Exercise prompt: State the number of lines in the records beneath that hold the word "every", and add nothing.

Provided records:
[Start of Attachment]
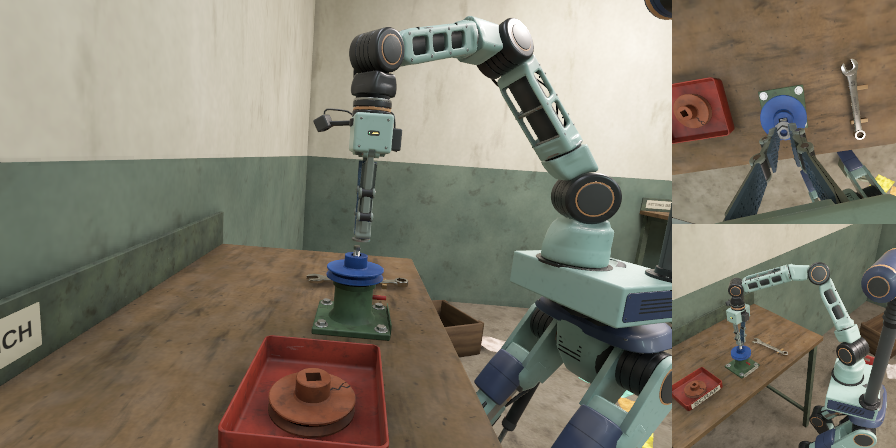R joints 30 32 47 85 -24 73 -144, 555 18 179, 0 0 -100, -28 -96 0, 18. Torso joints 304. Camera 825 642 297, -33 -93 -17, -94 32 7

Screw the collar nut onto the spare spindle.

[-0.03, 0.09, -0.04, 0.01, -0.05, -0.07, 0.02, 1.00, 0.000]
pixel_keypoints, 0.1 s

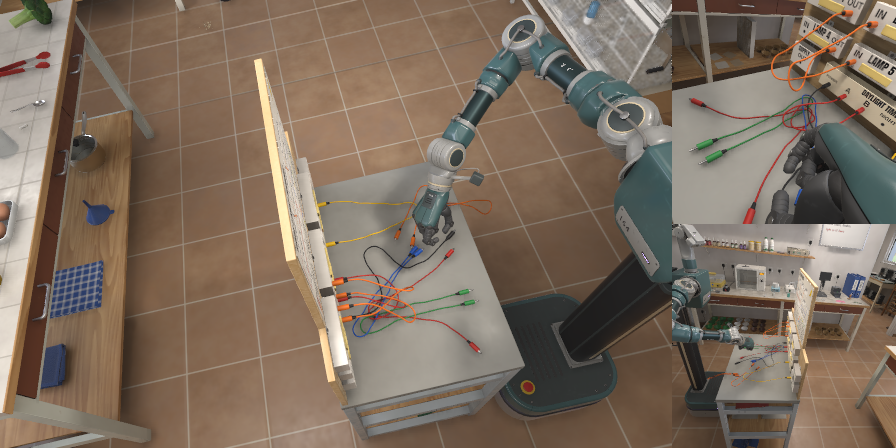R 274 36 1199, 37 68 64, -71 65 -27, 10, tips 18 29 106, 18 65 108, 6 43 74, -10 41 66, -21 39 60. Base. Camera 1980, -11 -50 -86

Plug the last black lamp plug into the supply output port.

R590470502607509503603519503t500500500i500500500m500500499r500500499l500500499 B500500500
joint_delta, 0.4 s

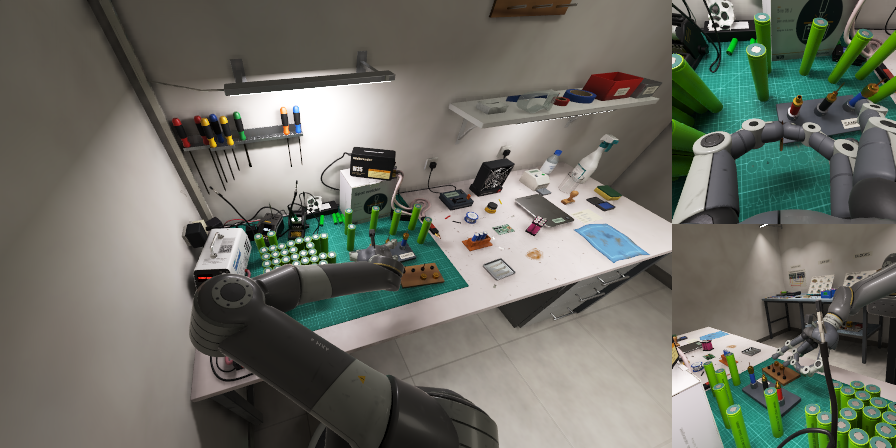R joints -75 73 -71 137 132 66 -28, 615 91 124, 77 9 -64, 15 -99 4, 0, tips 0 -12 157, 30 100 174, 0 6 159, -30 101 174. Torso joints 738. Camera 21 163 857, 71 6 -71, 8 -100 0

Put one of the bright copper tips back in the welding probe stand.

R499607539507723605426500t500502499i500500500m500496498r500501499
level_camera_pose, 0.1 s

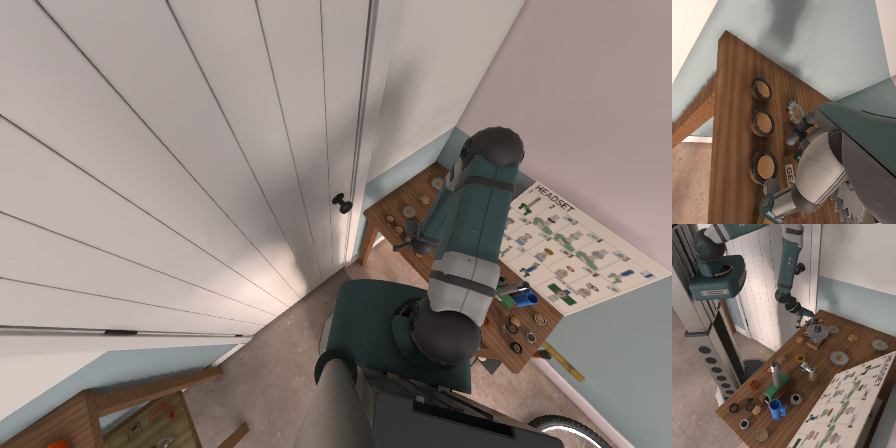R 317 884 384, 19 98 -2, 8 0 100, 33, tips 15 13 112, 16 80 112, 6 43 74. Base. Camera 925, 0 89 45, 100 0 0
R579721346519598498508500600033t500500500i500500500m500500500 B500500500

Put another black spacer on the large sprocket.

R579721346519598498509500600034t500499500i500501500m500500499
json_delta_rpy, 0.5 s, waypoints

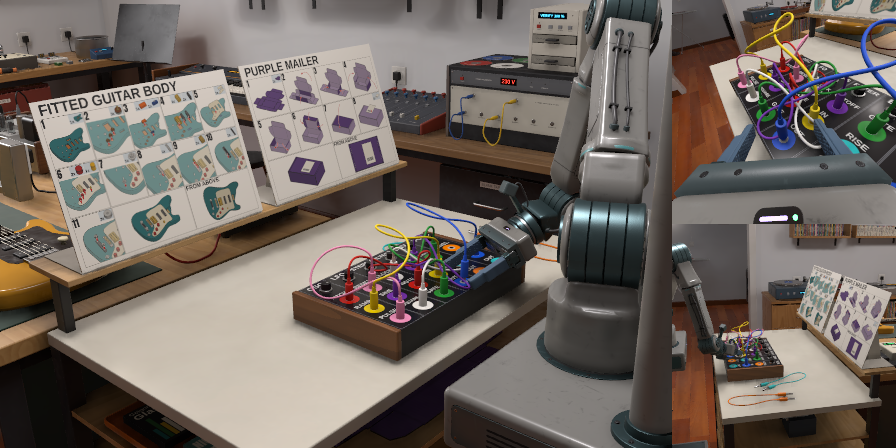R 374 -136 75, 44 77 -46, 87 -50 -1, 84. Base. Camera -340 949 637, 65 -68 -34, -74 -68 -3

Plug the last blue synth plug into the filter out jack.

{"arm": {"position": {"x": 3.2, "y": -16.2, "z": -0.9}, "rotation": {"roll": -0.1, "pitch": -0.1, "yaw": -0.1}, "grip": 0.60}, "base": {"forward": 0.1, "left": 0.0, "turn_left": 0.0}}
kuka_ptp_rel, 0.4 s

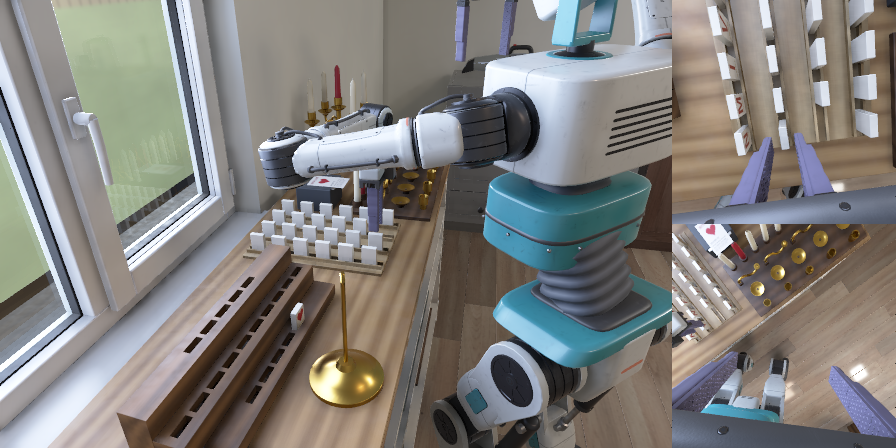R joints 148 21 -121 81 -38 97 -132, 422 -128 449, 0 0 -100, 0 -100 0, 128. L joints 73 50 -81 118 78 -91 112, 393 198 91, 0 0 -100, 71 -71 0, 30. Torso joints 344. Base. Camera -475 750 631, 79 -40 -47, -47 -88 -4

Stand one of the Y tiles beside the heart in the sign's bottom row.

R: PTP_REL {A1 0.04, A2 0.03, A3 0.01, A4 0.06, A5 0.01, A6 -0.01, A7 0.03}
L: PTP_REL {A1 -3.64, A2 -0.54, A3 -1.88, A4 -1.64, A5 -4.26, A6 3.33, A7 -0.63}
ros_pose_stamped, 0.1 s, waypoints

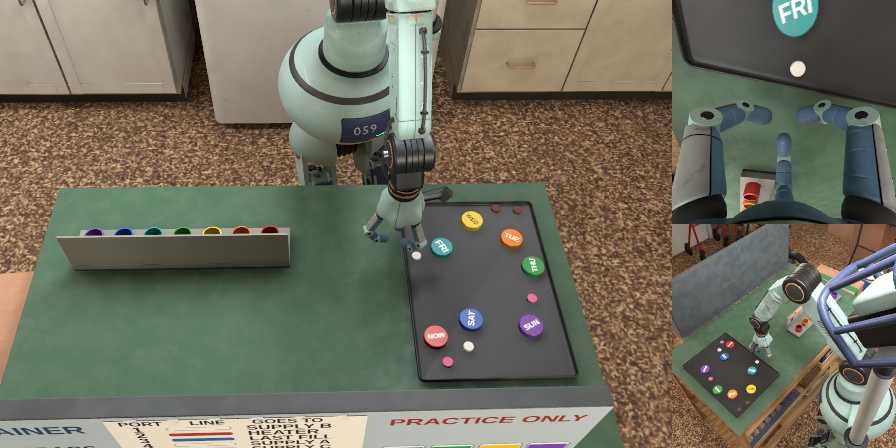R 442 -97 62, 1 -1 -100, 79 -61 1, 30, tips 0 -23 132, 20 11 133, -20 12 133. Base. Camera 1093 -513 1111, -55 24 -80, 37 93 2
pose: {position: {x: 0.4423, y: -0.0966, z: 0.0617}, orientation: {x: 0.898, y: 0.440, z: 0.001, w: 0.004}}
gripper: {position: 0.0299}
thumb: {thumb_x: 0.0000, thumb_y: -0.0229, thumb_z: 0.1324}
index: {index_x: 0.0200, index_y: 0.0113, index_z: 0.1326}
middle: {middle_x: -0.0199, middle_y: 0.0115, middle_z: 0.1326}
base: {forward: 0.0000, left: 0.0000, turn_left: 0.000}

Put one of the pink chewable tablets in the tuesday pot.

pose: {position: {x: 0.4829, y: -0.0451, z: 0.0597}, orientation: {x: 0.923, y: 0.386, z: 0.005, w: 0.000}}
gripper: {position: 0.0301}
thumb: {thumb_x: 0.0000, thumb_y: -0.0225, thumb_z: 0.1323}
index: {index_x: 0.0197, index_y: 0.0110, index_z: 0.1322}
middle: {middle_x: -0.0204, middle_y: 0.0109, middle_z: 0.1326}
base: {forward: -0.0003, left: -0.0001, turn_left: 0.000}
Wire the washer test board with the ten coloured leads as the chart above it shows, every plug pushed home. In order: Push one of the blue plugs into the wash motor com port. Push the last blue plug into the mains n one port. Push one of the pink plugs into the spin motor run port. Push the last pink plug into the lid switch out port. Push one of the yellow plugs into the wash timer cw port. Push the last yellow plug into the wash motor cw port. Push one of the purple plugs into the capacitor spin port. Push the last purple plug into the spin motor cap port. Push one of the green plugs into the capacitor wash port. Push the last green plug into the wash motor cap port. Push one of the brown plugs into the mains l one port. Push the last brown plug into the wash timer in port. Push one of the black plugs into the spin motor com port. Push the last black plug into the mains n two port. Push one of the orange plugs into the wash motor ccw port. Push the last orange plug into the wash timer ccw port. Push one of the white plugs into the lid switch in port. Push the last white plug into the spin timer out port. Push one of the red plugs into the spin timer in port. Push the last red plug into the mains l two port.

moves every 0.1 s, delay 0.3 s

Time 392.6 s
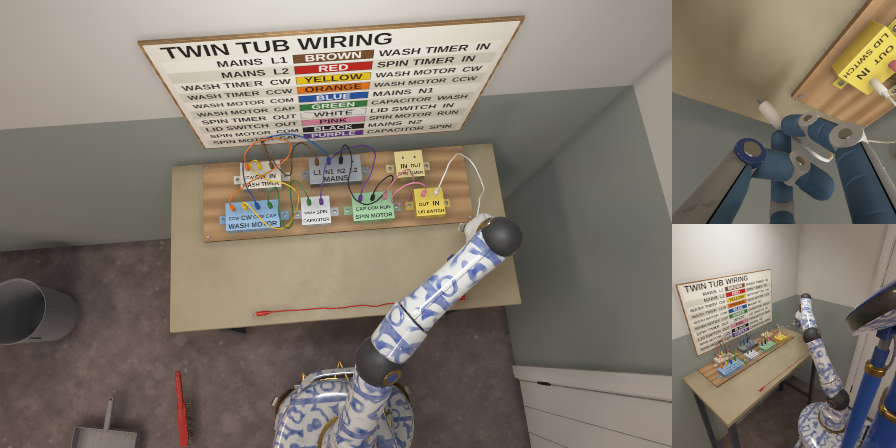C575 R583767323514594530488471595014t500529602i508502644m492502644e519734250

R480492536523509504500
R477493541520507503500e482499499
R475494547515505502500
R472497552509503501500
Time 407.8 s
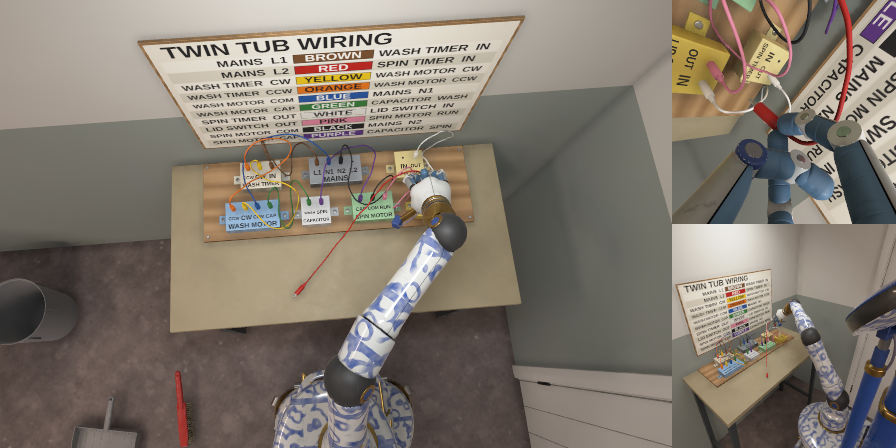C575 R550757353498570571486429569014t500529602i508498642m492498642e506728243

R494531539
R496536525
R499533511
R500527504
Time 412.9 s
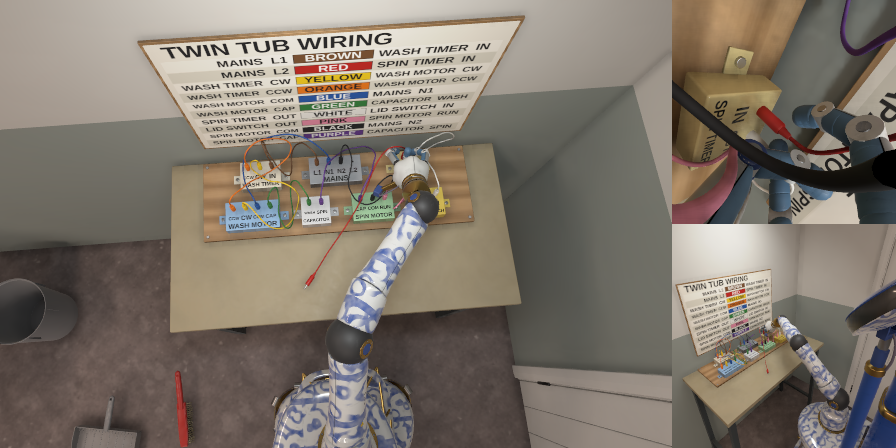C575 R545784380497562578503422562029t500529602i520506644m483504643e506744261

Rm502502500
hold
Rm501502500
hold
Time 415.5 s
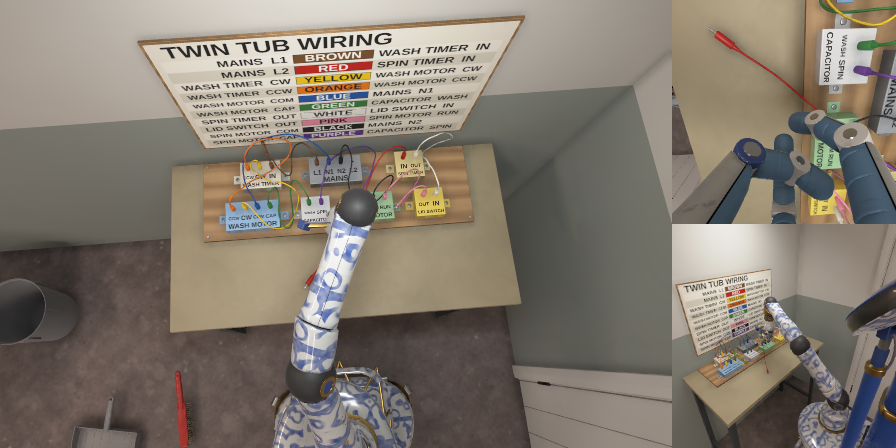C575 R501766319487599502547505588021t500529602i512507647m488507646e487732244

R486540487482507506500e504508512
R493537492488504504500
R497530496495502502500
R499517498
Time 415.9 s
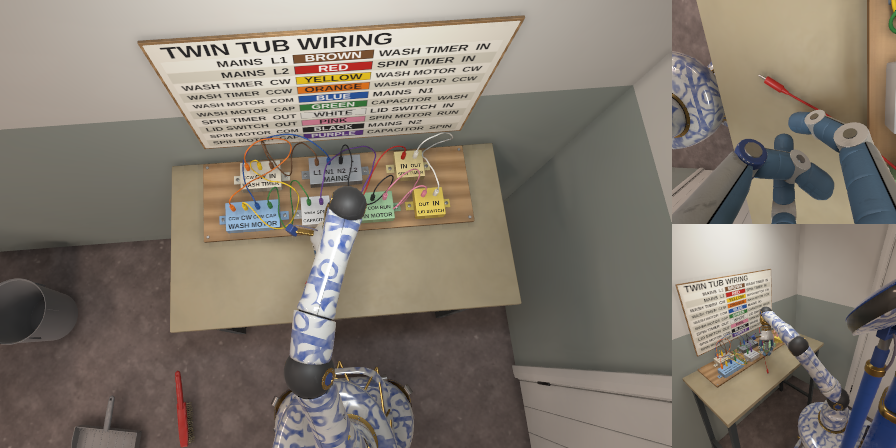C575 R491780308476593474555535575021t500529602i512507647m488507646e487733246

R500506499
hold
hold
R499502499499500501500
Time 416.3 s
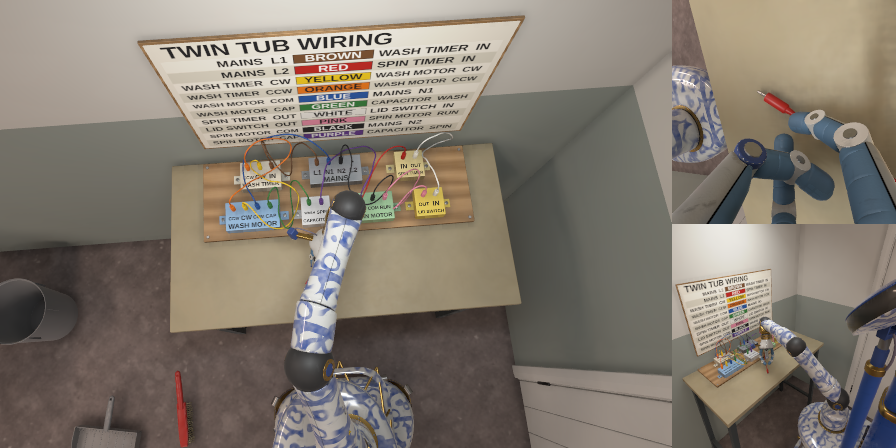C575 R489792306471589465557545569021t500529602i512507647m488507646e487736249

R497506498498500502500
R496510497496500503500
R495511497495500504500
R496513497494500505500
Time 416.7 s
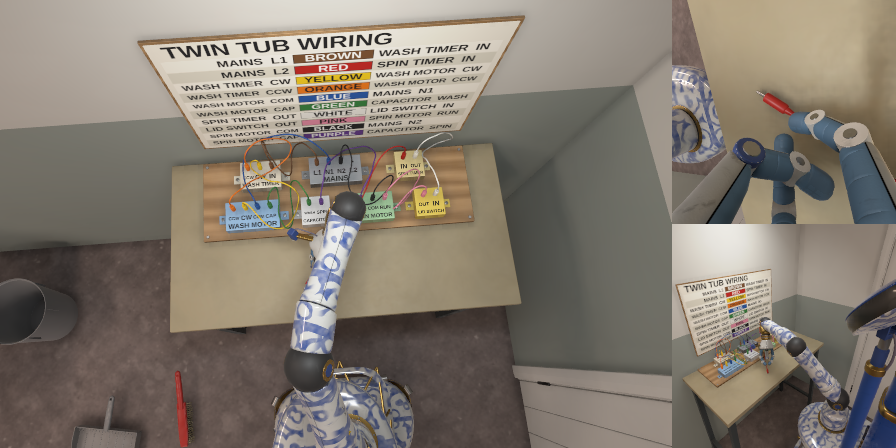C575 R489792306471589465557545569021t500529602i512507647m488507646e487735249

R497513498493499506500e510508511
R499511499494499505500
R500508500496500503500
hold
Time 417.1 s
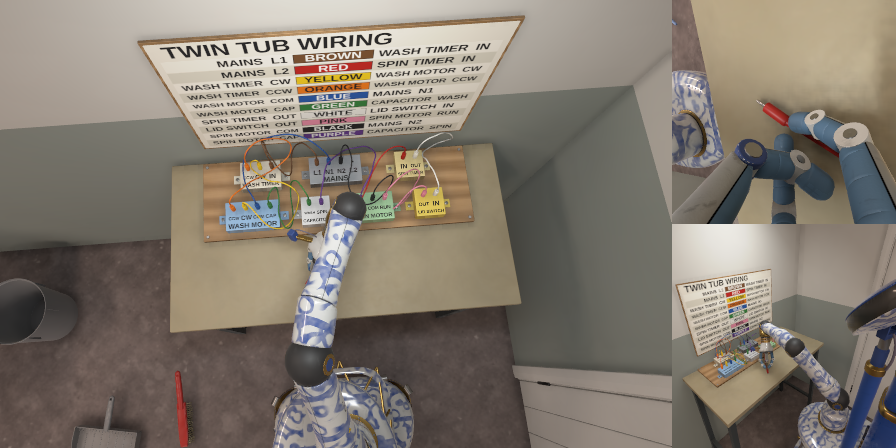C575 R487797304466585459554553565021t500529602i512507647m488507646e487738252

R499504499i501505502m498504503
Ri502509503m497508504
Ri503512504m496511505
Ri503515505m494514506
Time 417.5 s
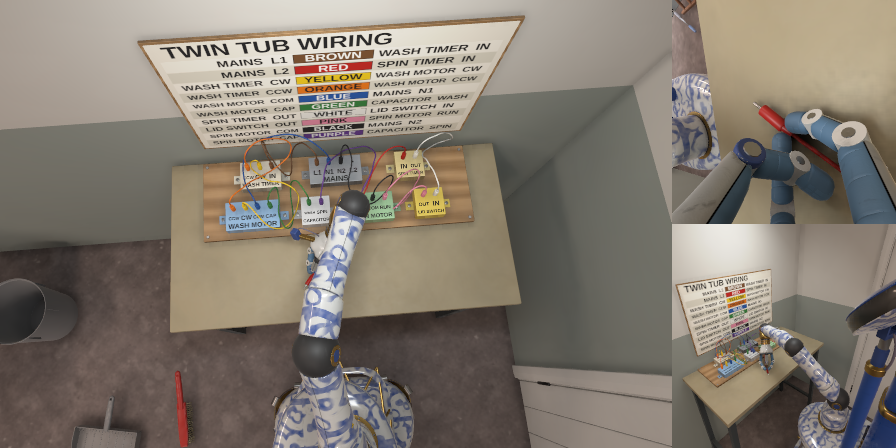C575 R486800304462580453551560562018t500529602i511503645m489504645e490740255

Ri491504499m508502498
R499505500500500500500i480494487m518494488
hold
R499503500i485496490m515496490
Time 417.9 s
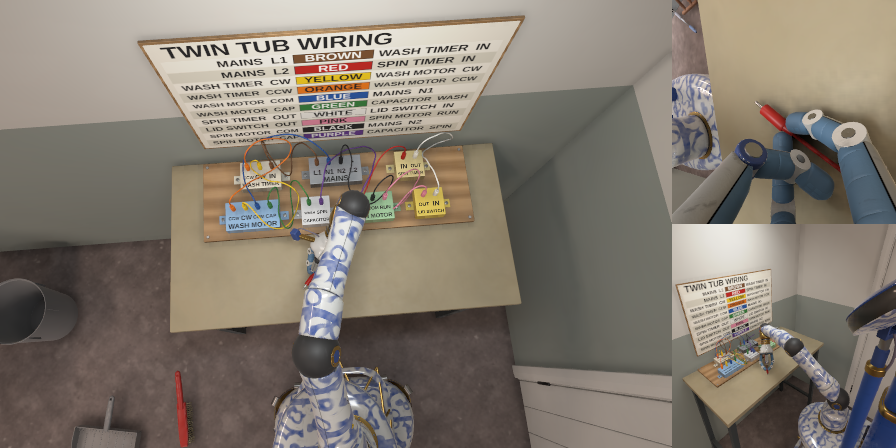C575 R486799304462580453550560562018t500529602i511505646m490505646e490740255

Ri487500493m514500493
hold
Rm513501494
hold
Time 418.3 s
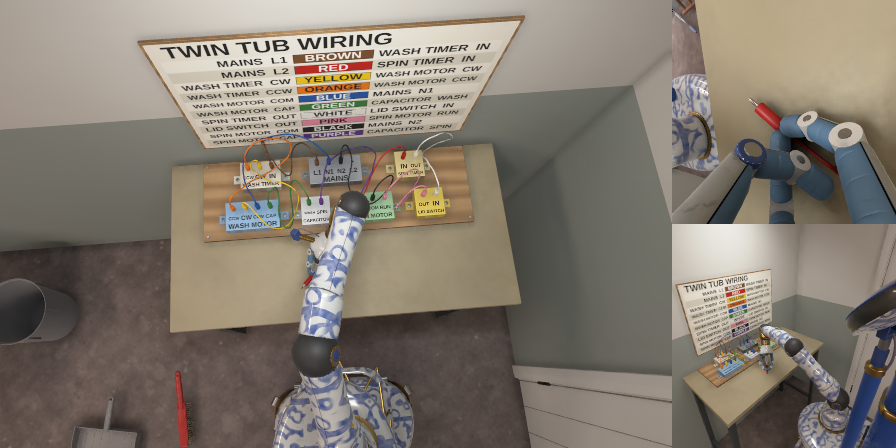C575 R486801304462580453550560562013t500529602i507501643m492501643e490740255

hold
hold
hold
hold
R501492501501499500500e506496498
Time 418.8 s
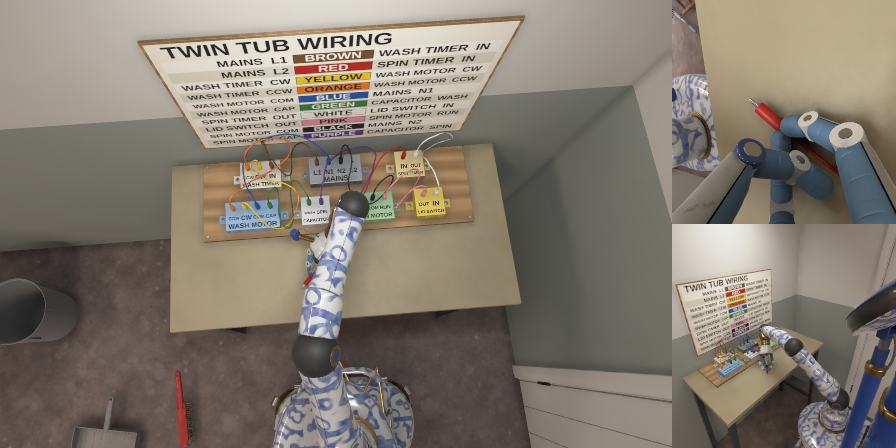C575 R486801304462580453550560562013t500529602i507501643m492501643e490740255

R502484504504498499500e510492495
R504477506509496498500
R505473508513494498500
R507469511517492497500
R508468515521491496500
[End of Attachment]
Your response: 2